La vie devant soi, c'est avant tout l'histoire d'une vieille femme juive prénommée Madame Rosa et d'un enfant musulman prénommé Mohammed, aka Momo, qui veillent l'un sur l'autre avec une tendresse hors du commun. Momo, 10 ans, narrateur du roman, raconte son enfance à Belleville, – quartier multiculturel parisien – une façon pour lui de rendre hommage à Madame Rosa. Celle-ci est décrite comme une femme qui « se défendait » – terme utilisé par Momo pour designer une ancienne prostituée -, et qui tient désormais une « une pension sans famille pour les gosses qui sont nés de travers », ou encore une pension clandestine pour garder les enfants des prostituées. C'est cette mère de substitution, cette femme d'un certain âge, « grosse » et « laide », pour reprendre les mots de Momo, qu'il rencontre à l'âge de 3 ans, et qu'il ne quittera plus jamais. S'ensuit un récit particulièrement touchant, où humour et tragique cohabitent d'une manière brillante. C'est notamment les mots enfantins utilisés par Momo, certaines fois déformés, mal employés, qui donnent à la fois ce côté humoristique au récit, tout en renforçant le tragique de la situation. Son franc parler nous ramène à la réalité, et nous rappelle que ces expériences d'adultes sont avant tout vécues par Momo, qui n'est encore qu'un gamin. Et il n'en sort pas indemne. C'est cette phrase présente dans le roman qui le montre particulièrement : « je tiens pas tellement à être heureux, je préfère encore la vie. » Pour lui, le bonheur et la vie sont donc incompatibles, car il faut dire que la vie n'a pas non plus été tendre avec lui. Si le titre de l'ouvrage s'intitule
La vie devant soi, Momo rêve de pouvoir tout faire revenir en arrière, comme dans cette salle de doublage où il a atterri un jour par hasard.
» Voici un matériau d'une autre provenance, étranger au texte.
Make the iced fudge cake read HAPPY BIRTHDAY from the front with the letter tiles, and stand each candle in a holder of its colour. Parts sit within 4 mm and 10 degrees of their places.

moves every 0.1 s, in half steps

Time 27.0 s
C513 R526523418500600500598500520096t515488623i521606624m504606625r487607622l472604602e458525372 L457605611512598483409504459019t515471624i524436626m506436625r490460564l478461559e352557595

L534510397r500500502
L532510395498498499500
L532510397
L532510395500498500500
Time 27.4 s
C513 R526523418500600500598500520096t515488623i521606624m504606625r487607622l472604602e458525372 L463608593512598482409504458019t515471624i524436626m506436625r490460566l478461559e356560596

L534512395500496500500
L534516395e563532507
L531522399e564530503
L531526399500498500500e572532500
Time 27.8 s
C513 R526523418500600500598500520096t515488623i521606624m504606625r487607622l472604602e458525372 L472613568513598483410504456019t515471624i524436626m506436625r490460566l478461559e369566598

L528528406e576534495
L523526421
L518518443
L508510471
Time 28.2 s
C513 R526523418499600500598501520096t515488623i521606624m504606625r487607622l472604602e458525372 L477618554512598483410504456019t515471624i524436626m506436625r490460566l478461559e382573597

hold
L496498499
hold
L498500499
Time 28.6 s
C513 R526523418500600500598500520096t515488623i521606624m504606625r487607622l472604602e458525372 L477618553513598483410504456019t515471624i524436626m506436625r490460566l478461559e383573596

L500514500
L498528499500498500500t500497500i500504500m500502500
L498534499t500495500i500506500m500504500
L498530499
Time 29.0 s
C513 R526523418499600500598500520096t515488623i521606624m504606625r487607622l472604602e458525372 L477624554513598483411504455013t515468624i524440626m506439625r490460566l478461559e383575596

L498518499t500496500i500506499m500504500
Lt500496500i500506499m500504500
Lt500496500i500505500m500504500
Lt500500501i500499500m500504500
La vie devant soi, c'est aussi une leçon de tolérance envers prostituées, personnes âgées, travestis, travailleurs immigrés, enfants de la rue, juifs, musulmans… En filigrane, le thème de la fin de vie est également au coeur du roman. C'est ce qui fait que plus de quarante ans après sa publication, cet ouvrage est plus que jamais d'actualité, au moment où une Convention citoyenne sur la fin de vie a rendu ses conclusions en avril 2023. En bref,
La vie devant soi est une vraie claque, un roman dans lequel on rit, on pleure, on se questionne. Un roman d'une actualité brûlante, à lire et à relire, sans modération.